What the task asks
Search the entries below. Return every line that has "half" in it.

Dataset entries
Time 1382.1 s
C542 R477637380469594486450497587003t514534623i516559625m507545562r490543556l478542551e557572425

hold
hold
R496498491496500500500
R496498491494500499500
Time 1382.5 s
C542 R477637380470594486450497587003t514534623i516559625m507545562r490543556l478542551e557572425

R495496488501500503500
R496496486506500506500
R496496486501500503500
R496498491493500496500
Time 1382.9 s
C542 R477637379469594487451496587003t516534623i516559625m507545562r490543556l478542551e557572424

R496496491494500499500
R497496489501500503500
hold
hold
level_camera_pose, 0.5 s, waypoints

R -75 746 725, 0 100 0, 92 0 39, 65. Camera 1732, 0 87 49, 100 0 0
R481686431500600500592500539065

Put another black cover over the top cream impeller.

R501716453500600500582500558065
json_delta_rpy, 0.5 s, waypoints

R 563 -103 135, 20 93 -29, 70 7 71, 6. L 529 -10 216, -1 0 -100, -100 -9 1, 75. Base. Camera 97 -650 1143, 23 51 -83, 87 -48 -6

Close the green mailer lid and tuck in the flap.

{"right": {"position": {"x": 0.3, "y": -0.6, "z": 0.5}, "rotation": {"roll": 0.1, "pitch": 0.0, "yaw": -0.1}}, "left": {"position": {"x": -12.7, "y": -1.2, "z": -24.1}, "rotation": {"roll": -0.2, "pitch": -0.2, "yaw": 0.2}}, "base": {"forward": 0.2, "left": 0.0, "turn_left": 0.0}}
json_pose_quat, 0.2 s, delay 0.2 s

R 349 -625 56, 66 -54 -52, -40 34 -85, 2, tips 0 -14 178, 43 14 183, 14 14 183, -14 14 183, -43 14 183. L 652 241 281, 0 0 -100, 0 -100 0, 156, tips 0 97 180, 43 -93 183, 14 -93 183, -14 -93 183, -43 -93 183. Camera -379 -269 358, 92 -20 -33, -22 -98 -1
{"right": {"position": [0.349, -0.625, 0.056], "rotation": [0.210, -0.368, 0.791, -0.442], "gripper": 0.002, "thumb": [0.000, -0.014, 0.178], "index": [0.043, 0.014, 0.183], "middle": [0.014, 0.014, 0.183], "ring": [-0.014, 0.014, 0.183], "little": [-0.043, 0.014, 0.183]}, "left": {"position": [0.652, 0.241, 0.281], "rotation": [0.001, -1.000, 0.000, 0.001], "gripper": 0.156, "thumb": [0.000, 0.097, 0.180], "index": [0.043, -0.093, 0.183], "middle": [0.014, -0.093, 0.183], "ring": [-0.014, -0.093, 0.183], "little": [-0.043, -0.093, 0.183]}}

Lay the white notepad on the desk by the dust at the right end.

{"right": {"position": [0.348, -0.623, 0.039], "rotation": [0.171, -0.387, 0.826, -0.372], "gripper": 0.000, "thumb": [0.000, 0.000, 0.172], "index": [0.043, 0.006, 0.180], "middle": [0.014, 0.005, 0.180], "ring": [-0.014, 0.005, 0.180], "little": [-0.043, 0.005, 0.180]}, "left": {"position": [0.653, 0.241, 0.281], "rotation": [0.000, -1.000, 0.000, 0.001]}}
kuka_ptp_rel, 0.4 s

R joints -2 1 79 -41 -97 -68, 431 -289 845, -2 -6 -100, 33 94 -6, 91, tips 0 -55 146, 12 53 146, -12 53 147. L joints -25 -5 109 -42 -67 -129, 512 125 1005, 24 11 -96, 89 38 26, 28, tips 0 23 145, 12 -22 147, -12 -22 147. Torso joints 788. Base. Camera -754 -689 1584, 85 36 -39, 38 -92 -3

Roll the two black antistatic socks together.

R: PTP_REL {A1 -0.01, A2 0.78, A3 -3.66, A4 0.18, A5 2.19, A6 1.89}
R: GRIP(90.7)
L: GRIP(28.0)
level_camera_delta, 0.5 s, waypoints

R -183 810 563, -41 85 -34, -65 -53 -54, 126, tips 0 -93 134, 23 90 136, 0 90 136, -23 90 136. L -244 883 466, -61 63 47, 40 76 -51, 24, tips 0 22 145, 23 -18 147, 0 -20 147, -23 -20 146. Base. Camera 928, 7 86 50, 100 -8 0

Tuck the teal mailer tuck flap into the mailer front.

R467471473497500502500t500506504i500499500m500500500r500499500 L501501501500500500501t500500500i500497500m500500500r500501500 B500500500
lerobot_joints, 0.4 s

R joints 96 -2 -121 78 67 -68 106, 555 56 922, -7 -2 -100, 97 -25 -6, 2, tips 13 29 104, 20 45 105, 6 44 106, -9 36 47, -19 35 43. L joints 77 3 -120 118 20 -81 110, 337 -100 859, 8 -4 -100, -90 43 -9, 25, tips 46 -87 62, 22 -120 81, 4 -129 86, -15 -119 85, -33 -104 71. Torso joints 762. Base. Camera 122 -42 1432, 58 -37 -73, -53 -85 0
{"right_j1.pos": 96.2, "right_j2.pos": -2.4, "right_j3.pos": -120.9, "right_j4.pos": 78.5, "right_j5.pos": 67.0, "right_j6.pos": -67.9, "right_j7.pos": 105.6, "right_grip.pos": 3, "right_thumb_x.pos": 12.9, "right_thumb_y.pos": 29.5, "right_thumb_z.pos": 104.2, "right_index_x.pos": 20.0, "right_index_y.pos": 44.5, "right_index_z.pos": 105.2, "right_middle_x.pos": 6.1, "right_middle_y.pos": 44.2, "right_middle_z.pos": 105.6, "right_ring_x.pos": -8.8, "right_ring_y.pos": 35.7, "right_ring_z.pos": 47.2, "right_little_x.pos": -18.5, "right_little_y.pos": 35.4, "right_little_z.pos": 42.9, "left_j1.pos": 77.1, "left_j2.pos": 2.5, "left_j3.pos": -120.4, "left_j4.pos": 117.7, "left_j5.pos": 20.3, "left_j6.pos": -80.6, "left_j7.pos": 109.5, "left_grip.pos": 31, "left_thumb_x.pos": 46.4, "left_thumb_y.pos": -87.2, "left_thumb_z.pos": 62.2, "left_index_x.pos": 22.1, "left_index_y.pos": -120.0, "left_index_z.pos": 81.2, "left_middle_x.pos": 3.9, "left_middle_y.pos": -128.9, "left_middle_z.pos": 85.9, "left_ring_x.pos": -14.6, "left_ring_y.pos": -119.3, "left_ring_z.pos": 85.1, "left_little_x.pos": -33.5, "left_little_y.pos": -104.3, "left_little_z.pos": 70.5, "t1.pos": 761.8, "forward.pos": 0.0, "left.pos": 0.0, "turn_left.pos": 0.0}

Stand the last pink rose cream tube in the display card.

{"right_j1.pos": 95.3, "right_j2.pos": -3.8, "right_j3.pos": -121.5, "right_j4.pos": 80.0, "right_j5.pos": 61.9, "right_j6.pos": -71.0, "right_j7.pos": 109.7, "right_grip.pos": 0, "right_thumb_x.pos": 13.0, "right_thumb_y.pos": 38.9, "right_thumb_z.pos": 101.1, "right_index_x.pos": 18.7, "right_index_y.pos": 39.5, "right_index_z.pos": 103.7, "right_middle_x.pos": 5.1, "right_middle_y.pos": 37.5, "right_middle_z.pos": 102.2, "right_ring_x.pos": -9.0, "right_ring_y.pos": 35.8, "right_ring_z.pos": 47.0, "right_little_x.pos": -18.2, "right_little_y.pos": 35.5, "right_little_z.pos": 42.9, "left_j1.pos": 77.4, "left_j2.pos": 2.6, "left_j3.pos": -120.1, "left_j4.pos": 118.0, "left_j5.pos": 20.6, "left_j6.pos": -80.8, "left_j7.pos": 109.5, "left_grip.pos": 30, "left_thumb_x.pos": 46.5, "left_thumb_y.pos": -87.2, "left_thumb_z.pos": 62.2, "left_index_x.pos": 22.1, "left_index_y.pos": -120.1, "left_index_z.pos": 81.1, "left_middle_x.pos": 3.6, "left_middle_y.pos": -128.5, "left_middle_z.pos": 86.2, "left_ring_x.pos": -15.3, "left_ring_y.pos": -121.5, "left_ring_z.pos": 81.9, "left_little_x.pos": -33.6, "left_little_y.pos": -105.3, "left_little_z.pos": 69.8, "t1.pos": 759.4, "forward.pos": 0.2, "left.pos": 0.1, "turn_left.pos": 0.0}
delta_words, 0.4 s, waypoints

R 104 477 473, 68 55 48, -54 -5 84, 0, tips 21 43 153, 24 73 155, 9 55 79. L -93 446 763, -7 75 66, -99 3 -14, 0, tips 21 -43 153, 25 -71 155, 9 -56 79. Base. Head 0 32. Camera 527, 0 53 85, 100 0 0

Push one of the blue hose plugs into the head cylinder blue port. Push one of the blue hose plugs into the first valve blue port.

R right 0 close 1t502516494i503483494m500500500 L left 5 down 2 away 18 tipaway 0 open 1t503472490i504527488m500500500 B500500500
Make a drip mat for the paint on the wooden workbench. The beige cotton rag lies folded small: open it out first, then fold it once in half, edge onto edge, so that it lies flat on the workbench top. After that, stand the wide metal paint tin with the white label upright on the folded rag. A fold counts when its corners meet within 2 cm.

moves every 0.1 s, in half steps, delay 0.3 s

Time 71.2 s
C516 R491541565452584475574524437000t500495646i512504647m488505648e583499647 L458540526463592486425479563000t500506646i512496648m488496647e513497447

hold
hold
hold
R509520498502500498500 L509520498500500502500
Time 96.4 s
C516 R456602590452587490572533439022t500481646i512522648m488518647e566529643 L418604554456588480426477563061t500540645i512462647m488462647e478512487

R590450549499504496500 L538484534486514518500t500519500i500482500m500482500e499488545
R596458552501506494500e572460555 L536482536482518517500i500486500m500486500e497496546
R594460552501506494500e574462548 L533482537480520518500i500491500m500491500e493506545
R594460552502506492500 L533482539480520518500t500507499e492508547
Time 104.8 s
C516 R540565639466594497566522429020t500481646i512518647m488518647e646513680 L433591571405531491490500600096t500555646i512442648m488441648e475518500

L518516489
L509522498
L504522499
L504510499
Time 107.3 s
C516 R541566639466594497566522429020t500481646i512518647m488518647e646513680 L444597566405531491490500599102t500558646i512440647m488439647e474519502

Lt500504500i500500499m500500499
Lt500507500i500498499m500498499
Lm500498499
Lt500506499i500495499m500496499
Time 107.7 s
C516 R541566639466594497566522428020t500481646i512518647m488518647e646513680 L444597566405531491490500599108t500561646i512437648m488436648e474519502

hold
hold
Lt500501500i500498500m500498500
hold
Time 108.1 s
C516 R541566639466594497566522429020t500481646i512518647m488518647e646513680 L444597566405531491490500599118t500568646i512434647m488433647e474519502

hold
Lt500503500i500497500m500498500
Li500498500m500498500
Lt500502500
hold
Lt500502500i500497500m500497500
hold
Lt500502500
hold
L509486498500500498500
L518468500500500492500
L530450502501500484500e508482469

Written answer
Make a drip mat for the paint on the wooden workbench. The beige cotton rag lies folded small: open it out first, then fold it once in half, edge onto edge, so that it lies flat on the workbench top. After that, stand the wide metal paint tin with the white label upright on the folded rag. A fold counts when its corners meet within 2 cm.
moves every 0.1 s, in half steps, delay 0.3 s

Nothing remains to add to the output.